In addition, Neural Network (NN)-based methods have demonstrated promising results in this area. Zhao et al. (2012) and Zhou et al. (2021) proposed a method using shallow neural networks to identify two rotational decoupled image features about the x and y-axes ( $β$ and $γ$ ). However, the method’s sole reliance on these two features resulted in an incomplete decoupling, leaving non-zero elements in the interaction matrices of other degrees of freedom (DOFs). This lack of decoupling potentially introduces undesirable rotational velocities, $v_{β}$ and $v_{γ}$ , which affects the control in these axes. In addition, the study’s data set was severely limited, consisting of only a narrow set of data points from a fixed position. This lack of diversity undermines the model’s applicability across the manipulator’s workspace, limiting its effectiveness beyond the specific training conditions. Furthermore, Liu and Li (2019) designed a convolution neural network (CNN) to estimate parameters such as $x$ , $y$ , $z$ , and $α$ directly from images. Nevertheless, it encounters a significant challenge in terms of computing complexity. The computational intensity required to compute the output significantly slows the processing per control loop. This delay could potentially result in a longer sampling time, which may introduce sluggish control response, and hence decrease the precision and effectiveness of the robot manipulation.
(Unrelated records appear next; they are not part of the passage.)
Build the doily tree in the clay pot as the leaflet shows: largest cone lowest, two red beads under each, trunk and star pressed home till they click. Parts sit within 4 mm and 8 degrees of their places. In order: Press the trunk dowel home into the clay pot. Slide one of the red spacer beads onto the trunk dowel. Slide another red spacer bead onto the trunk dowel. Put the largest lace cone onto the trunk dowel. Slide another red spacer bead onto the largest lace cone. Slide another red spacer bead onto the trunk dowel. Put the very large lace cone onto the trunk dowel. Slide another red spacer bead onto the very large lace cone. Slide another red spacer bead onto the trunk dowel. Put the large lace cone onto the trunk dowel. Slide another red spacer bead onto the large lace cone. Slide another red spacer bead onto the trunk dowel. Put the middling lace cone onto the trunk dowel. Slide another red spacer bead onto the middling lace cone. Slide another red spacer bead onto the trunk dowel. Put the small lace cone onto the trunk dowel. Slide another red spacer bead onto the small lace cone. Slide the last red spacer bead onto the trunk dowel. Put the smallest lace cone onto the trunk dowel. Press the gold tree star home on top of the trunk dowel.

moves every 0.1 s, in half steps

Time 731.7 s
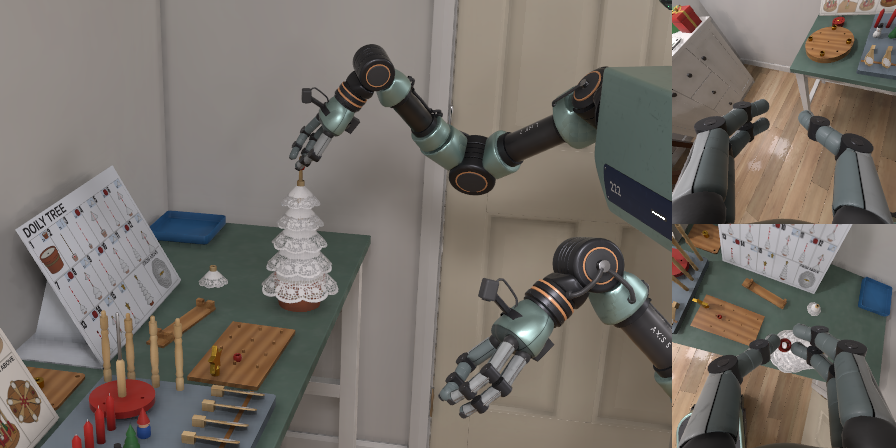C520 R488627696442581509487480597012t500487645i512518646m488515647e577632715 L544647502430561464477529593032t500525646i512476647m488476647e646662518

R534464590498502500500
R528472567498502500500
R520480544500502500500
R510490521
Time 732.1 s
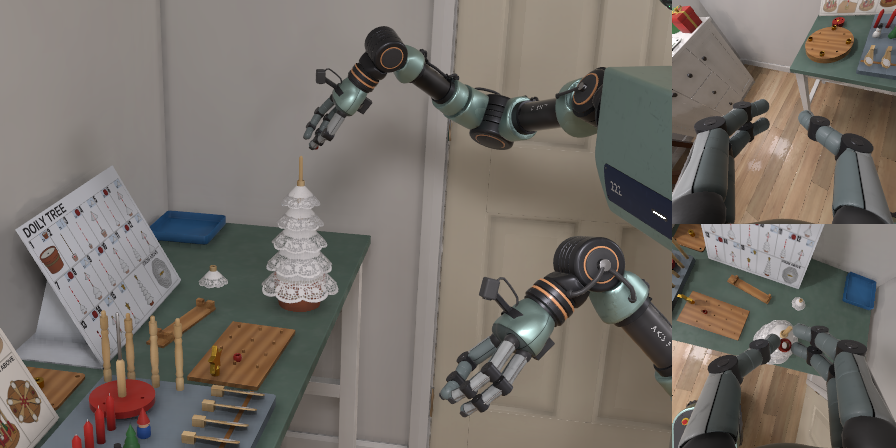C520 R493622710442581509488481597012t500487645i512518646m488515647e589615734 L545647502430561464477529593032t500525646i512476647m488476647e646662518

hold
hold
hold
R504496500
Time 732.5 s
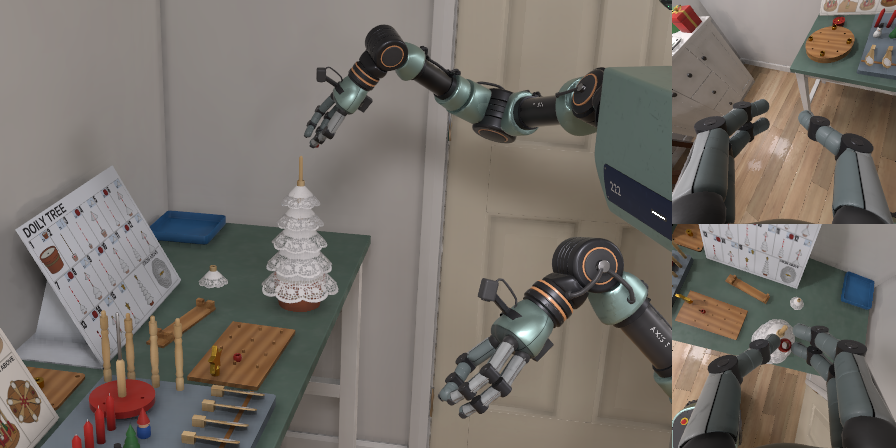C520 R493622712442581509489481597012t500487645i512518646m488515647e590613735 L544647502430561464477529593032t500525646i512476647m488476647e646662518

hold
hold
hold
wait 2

This study proposes a set of decoupled image features specifically tailored to the unique geometry of the targeting pin used in satellite capturing. By achieving a near-diagonal interaction matrix, we aim to minimize the coupling effects, enhancing the accuracy and efficiency of the target tracking. This decoupling is crucial for smooth and precise operations, reducing the risk of errors and improving overall system performance.

Our chosen method to identify and optimize these decoupled features involves Deep Neural Network (DNN) training. DNNs offer a sophisticated approach to model complex relationships and patterns, making them ideal for extracting and refining the necessary image features for effective visual servoing. Through extensive training and optimization, we aim to develop a robust DNN model capable of estimating the pose of the robot for the closed-loop visual servoing. The experimental results on a Denso robot show that the developed DNN-based visual servoing can accurately guide the manipulator to track the targeting pin in real-time. The developed method is expected to enhance the precision, safety, and efficiency of space operations on the ISS.

This paper presents our research on DNN-based visual servoing for satellite target tracking. Sections 2.1–2.4 explore the core of our method, detailing image feature definition, hyperparameter tuning, and the architecture of the DNN model. Section 2.5 describes the generation of a comprehensive dataset, which is essential for training the DNN model. Sections 3, 4 present a series of practical tests and validations that demonstrate the effectiveness of our approach. The paper concludes with Section 5, which summarizes our findings, their significance for space robotics, and potential directions for future research.

2 Materials and methods

2.1 DNN-based visual servoing

The choice of the set of visual features for decoupling the 6 DOF motion has been a well-known challenge in visual servoing. The commonly used point features introduce a non-diagonal interaction matrix which usually contains the terms that involve the depth of the point (Z), the image coordinate (x, y), and partial derivatives of the projection equations. Using the appropriate combination of image moments to estimate the pose may result in good decoupling and linearizing properties. The power of a deep learning-based approach is leveraged to propose a set of image features based on various image moments that are almost perfectly decoupled for the specific geometry of the targeting pin (see Figure 1). This section starts with the feature definition and estimation approach and proceeds to the detailed architecture of the proposed DNN model and fine-tuning the hyperparameters of the model.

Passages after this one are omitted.